Ritual kematian Ma’nene dari Sulawesi Selatan, Indonesia.

Ritual kematian Ma’nene dari Sulawesi Selatan, Indonesia.

Bagi banyak orang, hal terburuk tentang kehilangan orang yang dicintai adalah kenyataan bahwa kita tidak pernah bertemu mereka lagi. Begitu mereka dikuburkan, itu saja. Orang itu hilang selamanya, dan satu-satunya cara kita bisa melihatnya adalah dalam gambar dan ingatan kita. Namun, tidak semua budaya “melakukan” kematian dengan cara yang sama. Contoh kasus: ritual kematian Ma’nene di Indonesia, yang dipraktikkan oleh masyarakat Toraja di pulau Sulawesi. Dalam bahasa Inggris, ritual ini berarti “Upacara Pembersihan Mayat,” dan itulah yang mereka lakukan.

Setiap tiga tahun, selama lebih dari 900 tahun, masyarakat Desa Lembang Paton menggali mumi jenazah orang yang mereka cintai untuk membersihkannya, mendandani mereka dengan baju baru, dan menguburnya kembali. Upacara yang dirayakan oleh semua keluarga di desa tersebut merupakan elemen kunci dalam sistem kepercayaan mereka, yang menggabungkan konsep Kristen dan adat. Gagasan di balik itu semua adalah bahwa kematian bukanlah akhir dari kehidupan seseorang, melainkan langkah lain (yang sangat penting) dalam kehidupan spiritual yang panjang. Untuk alasan ini, setiap detail kematian, penguburan, dan akhirat seseorang harus diperhatikan dengan cermat, dan anggota keluarga tidak mengeluarkan biaya untuk memenuhi tugas mereka. Upacara yang dihasilkan begitu mewah dan kompleks sehingga turis dari seluruh dunia datang untuk menyaksikannya.

Seperti yang sudah Anda duga, pemakaman suku Toraja, yang disebut “Rambu Solo”, tidaklah murah. Faktanya, biayanya sangat mahal (rata-rata pemakaman menghabiskan biaya puluhan ribu dolar bagi keluarga), sehingga sebagian besar waktu, keluarga lebih memilih untuk menyimpan jenazah anggota keluarga yang meninggal di rumah sampai mereka mampu melakukan upacara yang layak. Masa tunggu ini bisa berlangsung berminggu-minggu bahkan berbulan-bulan, jadi keluarga membiarkan jenazah dibungkus seperti mumi di ruangan khusus, memberi makan dan merawatnya, seolah-olah orang itu hanya “sakit”. Kemudian, ketika ada cukup uang yang dihemat, keluarga melanjutkan pemakaman, mereka menguburkan mayat di sebidang tanah yang sama dengan rumah, dan mereka tidak melihat orang yang mereka cintai lagi sampai upacara Ma’nene berikutnya.

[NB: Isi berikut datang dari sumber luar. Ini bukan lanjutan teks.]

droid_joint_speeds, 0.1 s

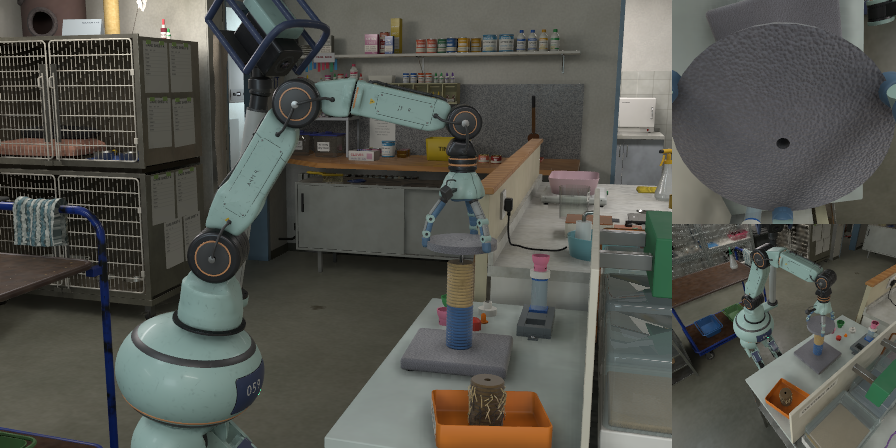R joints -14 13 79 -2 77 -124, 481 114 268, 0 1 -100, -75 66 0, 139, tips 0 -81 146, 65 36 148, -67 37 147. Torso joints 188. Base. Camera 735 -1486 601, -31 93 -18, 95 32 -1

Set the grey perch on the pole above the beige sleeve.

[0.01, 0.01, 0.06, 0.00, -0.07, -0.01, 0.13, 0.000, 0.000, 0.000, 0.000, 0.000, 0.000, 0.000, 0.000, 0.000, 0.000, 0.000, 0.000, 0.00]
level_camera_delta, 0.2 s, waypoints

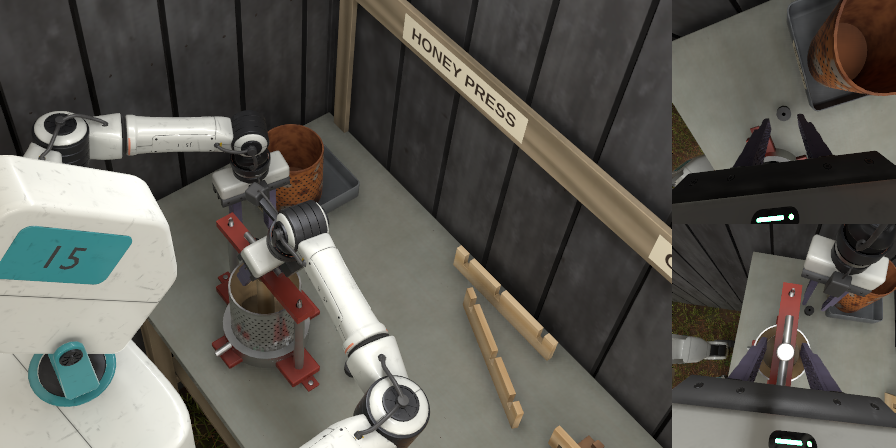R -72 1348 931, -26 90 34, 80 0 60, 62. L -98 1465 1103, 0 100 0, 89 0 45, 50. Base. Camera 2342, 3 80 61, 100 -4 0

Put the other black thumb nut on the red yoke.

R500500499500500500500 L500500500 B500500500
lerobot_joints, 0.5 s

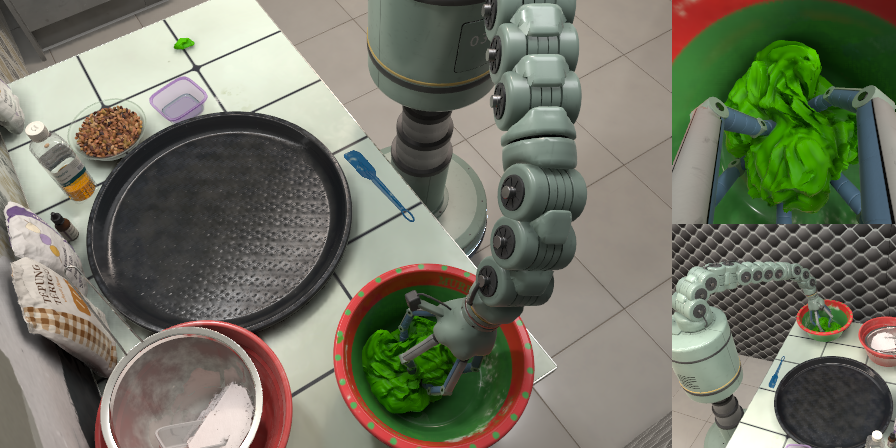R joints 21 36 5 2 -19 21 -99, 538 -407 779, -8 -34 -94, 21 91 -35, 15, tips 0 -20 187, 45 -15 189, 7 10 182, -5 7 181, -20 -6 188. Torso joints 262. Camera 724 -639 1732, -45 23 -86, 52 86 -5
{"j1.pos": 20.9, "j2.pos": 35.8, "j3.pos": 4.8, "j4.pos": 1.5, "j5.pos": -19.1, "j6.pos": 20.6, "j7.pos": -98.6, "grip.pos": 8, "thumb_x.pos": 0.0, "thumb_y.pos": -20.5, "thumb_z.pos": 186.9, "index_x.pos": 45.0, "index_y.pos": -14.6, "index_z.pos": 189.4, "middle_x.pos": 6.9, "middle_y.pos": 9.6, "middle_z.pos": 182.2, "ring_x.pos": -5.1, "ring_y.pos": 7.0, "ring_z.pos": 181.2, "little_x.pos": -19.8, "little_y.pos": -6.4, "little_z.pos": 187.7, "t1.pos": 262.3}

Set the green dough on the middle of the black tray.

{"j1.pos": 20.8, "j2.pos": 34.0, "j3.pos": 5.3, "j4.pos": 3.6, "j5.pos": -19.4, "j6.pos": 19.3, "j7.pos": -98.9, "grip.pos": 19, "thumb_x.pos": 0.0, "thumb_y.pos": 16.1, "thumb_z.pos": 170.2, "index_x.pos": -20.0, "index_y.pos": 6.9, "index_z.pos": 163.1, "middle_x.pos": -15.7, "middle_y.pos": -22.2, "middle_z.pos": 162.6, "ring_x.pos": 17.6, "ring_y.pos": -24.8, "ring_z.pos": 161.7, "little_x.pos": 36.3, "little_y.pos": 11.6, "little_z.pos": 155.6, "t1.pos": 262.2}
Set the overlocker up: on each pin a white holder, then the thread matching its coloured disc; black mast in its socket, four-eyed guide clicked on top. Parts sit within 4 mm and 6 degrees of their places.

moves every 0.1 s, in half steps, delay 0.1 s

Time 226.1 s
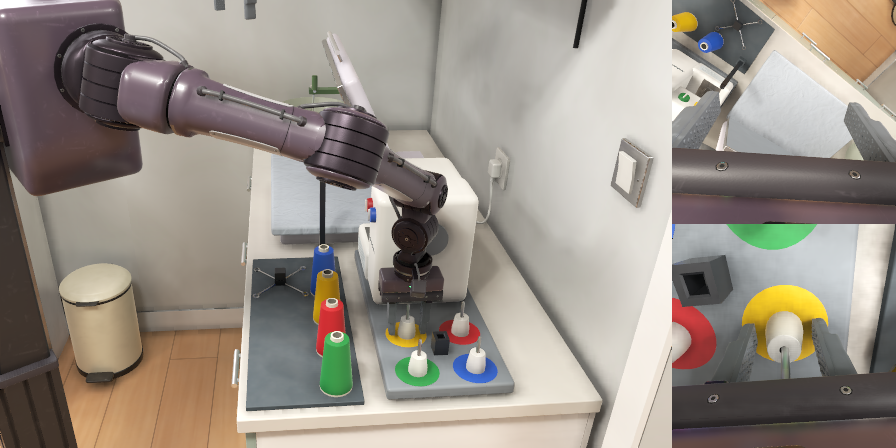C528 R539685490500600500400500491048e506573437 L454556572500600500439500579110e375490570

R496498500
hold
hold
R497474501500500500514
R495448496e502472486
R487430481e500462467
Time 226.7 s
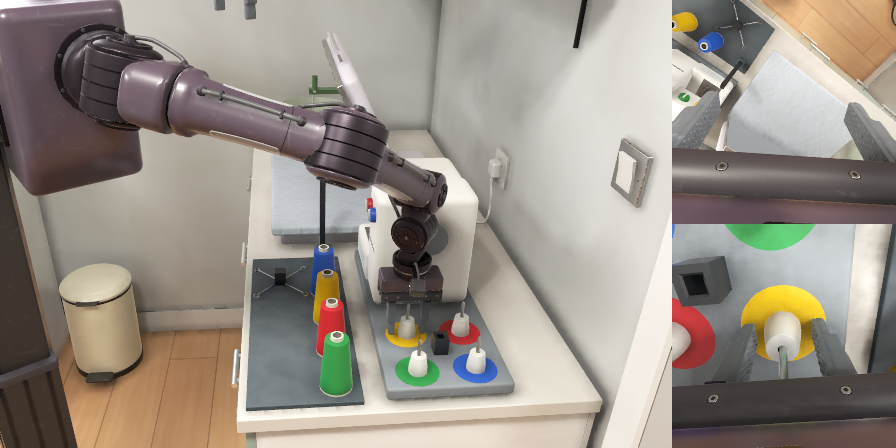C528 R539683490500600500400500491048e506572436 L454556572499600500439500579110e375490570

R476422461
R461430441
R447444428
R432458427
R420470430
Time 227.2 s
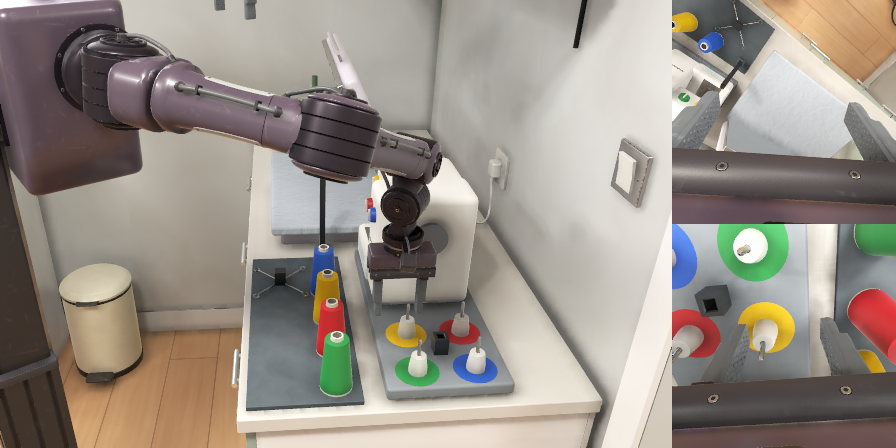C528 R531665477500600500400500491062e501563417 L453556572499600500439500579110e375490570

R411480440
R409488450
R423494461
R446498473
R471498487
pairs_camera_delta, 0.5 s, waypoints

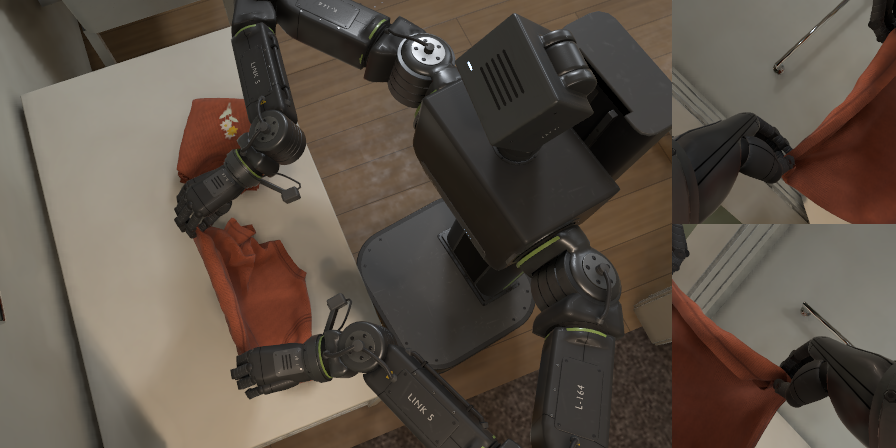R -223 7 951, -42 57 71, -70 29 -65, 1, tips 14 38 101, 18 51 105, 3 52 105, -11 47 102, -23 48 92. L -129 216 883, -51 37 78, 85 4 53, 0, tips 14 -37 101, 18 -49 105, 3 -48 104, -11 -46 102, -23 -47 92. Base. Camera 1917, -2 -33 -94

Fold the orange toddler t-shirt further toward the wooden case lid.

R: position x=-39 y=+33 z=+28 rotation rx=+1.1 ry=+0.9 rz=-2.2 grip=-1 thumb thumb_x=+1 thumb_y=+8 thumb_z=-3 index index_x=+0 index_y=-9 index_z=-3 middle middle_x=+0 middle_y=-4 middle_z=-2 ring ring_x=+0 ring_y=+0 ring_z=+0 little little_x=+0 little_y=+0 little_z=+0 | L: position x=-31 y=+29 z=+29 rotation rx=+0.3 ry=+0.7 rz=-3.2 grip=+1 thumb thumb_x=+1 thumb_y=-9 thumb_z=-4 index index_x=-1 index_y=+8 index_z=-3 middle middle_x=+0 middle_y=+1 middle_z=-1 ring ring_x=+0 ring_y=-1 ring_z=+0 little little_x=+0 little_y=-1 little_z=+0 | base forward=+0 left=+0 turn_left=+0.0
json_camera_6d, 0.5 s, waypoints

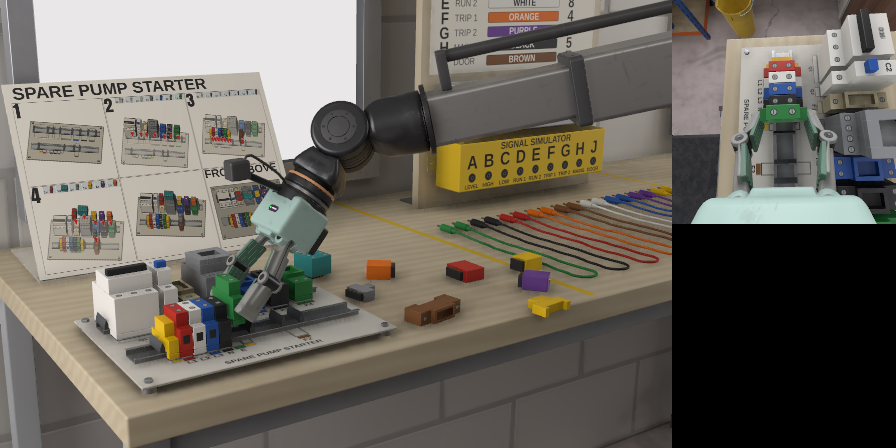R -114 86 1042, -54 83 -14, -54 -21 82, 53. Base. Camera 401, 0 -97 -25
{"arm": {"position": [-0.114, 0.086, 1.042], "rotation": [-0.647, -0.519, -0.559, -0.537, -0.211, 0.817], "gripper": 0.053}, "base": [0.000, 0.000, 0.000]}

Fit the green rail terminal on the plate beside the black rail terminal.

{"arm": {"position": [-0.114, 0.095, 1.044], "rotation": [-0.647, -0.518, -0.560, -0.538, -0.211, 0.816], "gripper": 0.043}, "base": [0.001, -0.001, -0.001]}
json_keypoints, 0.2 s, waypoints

Setiap tiga tahun sekali, seperti telah disebutkan di atas, Desa Lembang Paton merayakan upacara pembersihan jenazah. Para pemimpin desa bernyanyi selama berhari-hari menjelang penggalian, dan kemudian, setiap mumi digali oleh anggota keluarga masing-masing, sehingga mereka dapat disikat, dibersihkan, dan dikenakan pakaian baru. Peti mati juga diberi sentuhan ulang, diperbaiki dan kadang diganti sama sekali untuk memperlambat proses pembusukan. Bagian dari upacara ini mungkin yang paling emosional karena kita bisa melihat anggota keluarga yang masih hidup berinteraksi dengan orang yang mereka cintai, berfoto dengan mereka, dan menikmati kesempatan untuk “melihat” mereka sekali lagi. Apakah orang yang dicintai baru meninggal selama setahun atau telah pergi selama beberapa dekade, itu pasti hadiah yang luar biasa untuk semua orang yang merindukan mereka. Setelah jenazah mengenakan pakaian baru, mereka dimakamkan kembali selama tiga tahun lagi hingga upacara berikutnya.

Dari sudut pandang orang luar, terutama yang Barat, upacara Ma’nene pasti banyak yang harus dilakukan karena bertentangan dengan semua yang kita yakini tentang kematian. Namun, bahkan jika kita tidak pernah ingin mempraktikkannya atau bahkan menyaksikannya, kita masih dapat melihat melampaui gambaran yang mengejutkan dan memikirkan tentang elemen emosional dan spiritual. Siapa yang tidak ingin melihat dan “bergaul” dengan orang yang mereka cintai bertahun-tahun setelah kematian mereka? Di satu sisi, tidak hanya akan menjadi cara untuk memiliki mereka bersama kita di dunia kehidupan untuk sementara waktu, tetapi juga akan menjadi cara untuk menerima fakta bahwa suatu hari kita akan bergabung dengan mereka di sisi lain.